In fact, as you sit through your genetics lectures, or maybe even the infamous first-year “Haffie Bio” lectures, you may have started to learn a little bit about genetic variances in populations.

Considering this variability, it may seem odd that there ever was, and largely still is, a “one-size-fits-all” approach to the treatment of patients. In other words, if patient A has condition B, then they are invariably prescribed drug C.

In recent years, the increased optimism surrounding what is referred to as “personalized medicine” (PM) shows promise for a transformed healthcare system. As its name implies, it is the movement towards tailoring medical treatment to the individual, not to the masses. By considering information about a patient’s genetic background, and other factors such as age, diet and environmental exposure, physicians are able to administer treatment regimens that complement the unique circumstances of each person.

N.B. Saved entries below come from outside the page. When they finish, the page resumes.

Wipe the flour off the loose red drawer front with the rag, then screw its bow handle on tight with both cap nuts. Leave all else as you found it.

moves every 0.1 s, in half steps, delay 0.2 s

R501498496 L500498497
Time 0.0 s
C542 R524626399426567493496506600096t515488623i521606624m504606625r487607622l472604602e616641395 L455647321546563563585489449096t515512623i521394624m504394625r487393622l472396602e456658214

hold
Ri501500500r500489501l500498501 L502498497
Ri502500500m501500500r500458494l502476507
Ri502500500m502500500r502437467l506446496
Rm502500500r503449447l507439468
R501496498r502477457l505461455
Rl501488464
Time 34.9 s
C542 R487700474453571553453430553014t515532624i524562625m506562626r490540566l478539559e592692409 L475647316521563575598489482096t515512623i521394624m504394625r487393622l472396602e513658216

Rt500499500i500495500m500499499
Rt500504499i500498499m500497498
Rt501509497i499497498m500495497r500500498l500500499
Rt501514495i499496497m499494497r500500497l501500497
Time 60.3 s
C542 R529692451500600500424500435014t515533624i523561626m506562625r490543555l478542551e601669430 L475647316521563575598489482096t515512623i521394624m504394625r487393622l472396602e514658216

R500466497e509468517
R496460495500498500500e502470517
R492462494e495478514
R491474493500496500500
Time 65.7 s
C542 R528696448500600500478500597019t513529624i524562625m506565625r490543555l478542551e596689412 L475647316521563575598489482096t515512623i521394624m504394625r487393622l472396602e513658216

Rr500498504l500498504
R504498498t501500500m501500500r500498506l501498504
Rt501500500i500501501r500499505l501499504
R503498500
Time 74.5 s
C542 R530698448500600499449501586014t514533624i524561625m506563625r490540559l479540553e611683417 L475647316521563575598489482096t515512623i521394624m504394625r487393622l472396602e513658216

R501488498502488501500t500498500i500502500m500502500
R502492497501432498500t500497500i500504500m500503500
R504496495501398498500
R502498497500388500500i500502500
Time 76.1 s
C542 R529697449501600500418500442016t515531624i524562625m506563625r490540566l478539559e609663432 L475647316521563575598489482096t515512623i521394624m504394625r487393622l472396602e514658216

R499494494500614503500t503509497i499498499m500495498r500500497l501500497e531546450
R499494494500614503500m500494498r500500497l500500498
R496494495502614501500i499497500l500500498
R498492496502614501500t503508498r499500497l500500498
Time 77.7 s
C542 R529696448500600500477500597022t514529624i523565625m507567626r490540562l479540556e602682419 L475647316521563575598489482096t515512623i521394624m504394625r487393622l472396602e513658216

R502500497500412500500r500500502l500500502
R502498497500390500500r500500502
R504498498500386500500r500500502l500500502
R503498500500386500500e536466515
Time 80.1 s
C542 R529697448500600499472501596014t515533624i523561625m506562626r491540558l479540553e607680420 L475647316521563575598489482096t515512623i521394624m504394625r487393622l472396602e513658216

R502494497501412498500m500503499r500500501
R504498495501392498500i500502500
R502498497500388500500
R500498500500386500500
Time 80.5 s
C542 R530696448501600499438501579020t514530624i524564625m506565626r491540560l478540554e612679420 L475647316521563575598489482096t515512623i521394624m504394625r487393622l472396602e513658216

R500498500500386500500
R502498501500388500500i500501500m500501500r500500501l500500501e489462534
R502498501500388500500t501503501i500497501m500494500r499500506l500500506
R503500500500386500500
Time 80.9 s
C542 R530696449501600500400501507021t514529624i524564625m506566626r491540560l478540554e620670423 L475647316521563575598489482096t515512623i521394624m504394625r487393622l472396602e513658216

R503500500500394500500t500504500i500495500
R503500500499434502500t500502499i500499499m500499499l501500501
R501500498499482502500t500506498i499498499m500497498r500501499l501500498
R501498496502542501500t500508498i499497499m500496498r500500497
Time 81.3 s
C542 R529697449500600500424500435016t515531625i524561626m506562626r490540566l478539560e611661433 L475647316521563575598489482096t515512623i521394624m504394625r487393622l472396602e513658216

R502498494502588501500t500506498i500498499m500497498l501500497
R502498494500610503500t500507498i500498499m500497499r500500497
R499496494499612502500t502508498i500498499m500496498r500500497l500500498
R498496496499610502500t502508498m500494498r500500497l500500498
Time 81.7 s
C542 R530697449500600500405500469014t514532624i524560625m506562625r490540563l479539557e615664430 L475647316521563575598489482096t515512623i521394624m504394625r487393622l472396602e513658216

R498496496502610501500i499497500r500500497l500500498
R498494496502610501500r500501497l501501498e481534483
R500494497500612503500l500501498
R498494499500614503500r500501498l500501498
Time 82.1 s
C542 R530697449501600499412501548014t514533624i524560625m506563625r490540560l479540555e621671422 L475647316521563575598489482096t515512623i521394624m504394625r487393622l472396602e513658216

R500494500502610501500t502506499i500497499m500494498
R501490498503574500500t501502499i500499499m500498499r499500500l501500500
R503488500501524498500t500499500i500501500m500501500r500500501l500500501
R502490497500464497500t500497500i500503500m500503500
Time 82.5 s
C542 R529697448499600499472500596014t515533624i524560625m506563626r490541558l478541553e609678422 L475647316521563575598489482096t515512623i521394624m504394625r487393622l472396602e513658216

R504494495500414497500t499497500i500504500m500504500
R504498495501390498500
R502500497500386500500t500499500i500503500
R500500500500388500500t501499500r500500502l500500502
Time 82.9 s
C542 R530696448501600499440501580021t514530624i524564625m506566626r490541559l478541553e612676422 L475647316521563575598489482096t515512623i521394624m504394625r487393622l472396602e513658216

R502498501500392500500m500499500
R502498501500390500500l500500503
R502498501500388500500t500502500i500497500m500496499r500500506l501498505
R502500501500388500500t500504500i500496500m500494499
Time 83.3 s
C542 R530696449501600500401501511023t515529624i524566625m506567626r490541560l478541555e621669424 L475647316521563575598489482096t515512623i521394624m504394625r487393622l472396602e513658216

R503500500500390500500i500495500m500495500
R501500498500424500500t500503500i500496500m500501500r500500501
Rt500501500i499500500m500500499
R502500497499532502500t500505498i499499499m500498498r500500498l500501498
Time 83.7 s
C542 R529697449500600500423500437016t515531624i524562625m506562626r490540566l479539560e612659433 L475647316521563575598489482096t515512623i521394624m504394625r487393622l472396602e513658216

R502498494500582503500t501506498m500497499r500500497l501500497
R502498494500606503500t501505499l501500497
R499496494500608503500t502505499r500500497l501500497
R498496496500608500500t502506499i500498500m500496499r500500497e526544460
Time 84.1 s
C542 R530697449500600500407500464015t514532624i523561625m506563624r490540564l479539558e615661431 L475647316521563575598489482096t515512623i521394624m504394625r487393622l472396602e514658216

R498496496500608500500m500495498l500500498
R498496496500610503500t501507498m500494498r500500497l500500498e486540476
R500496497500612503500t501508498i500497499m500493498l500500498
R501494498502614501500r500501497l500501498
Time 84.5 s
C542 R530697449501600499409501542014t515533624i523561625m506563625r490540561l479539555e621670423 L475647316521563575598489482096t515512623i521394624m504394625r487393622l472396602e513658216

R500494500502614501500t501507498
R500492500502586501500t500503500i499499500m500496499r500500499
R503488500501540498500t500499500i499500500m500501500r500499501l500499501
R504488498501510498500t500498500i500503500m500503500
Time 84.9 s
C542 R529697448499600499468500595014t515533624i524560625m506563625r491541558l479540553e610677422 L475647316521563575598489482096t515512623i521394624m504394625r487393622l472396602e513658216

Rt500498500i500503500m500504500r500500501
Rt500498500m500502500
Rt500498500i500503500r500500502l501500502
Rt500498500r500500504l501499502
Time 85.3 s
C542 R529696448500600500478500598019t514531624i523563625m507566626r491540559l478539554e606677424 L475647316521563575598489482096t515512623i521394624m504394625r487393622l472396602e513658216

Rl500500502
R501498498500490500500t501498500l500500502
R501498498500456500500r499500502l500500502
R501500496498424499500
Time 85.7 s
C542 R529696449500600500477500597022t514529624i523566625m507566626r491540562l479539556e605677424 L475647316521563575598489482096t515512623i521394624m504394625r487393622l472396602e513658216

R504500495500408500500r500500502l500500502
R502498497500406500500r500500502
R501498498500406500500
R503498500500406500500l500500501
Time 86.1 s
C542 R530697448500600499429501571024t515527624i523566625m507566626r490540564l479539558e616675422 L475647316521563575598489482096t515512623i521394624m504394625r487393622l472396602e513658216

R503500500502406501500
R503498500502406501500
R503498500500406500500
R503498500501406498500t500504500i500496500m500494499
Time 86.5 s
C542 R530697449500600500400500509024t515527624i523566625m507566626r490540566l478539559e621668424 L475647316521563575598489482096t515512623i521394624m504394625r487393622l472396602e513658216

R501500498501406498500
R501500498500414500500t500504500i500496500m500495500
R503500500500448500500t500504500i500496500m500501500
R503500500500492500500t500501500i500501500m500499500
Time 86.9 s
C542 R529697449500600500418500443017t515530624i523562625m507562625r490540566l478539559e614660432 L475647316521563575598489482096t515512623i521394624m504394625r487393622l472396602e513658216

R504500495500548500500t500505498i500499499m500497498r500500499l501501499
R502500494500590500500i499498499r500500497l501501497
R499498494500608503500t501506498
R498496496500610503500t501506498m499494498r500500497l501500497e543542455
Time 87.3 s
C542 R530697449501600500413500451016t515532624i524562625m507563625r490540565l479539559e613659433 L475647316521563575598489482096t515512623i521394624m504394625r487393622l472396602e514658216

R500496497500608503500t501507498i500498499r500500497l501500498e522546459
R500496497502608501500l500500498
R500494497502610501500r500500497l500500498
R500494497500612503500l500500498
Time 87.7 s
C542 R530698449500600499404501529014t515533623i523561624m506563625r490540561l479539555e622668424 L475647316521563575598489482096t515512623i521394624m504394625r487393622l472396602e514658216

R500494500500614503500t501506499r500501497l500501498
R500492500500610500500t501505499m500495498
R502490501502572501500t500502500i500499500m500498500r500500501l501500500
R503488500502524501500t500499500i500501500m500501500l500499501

In 2018, the Government of Canada (along with its partners in various research institutions and private sector companies) is investing $255 million dollars into genomics and precision health research. Focus on these areas would naturally branch out to related disciplines, namely pharmacogenomics. This investment seems to be the corollary of the continually rising costs of healthcare in the country.

The health-to-GDP ratio has only been trending upwards in the last couple of decades, with average spending reaching nearly $6604 per person in 2017. Although hospitals still account for the greatest percentage of overall spending in healthcare (28.3%), drugs are becoming the most rapidly growing expense (currently 16.4%).

The increasing drug-related expenses emphasize the need to move away from the traditional trial-and-error approach to prescribing medication. The fact that different patients can have highly variable drug responses, i.e. being rushed to the ER because you lack a key enzyme required to metabolize a drug, began as early as the 1950s. Phenytoin, a common antiepileptic drug, is known to have high interpatient variability in drug response. Numerous factors such as interactions with other drugs, altered states such as fever or pregnancy and genetic polymorphisms can greatly complicate its use in therapy. Adverse events can be tragic, and in this case may include nystagmus, seizures, and ataxia.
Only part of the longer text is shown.